Familial cylindomatosis is an autosomally inherited genetic condition, characterized by numerous benign tumors of skin adnexa, principally on the head and neck. The tumors arise from the hair follicles, sweat glands, and sebaceous glands, and exist as circumscribed, non-encapsulated, dermal forms without any attachment to the epidermis. In addition, the tumors are made up of numerous oval and angulated subunits, arranged in an interlocking pattern. In fact, these angulated subunits are what differentiate the tumor from spiradenomas. Other neoplasms that share clinical findings with cylindromatosis include Brooke-Speigler Syndrome, and Multiple Familial Trichoepithelioma. The subunits are surrounded by PAS positive, glassy, basement membrane.
Cylindromatosis usually affects individuals in their second or third decade of life, and shows a female preponderance. Malignant transformation is very rare. Treatment involves surgical removal and skin grafting.

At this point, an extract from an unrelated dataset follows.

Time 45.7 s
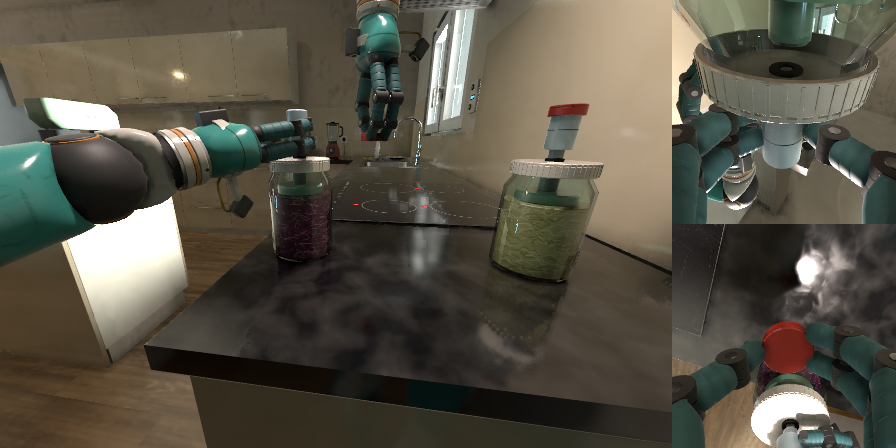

The gene responsible for familial cylindromatosis is the CLYD gene on chromosome 16q12-q13. The normal function of the CLYD gene is complex and diverse. CLYD has been shown to interact with various members of the pro-apoptotic NF-Kappa B signaling pathway, including TRAF-2 (TNF receptor Associated factor 2), TRIP (TRAF Interacting Protein), and IKK gamma/Nemo (I Kappa B Kinase, Gamma), and thereby, negatively regulating NF-Kappa B activation. Thus, loss of action of CLYD leads to a loss of apoptotis control, ensuing in cell proliferation. Recently, aspirin has been shown to counteract the negative effects of CLYD inactivation and induce apoptosis, and a treatment with aspirin is being considered for cylindromatosis.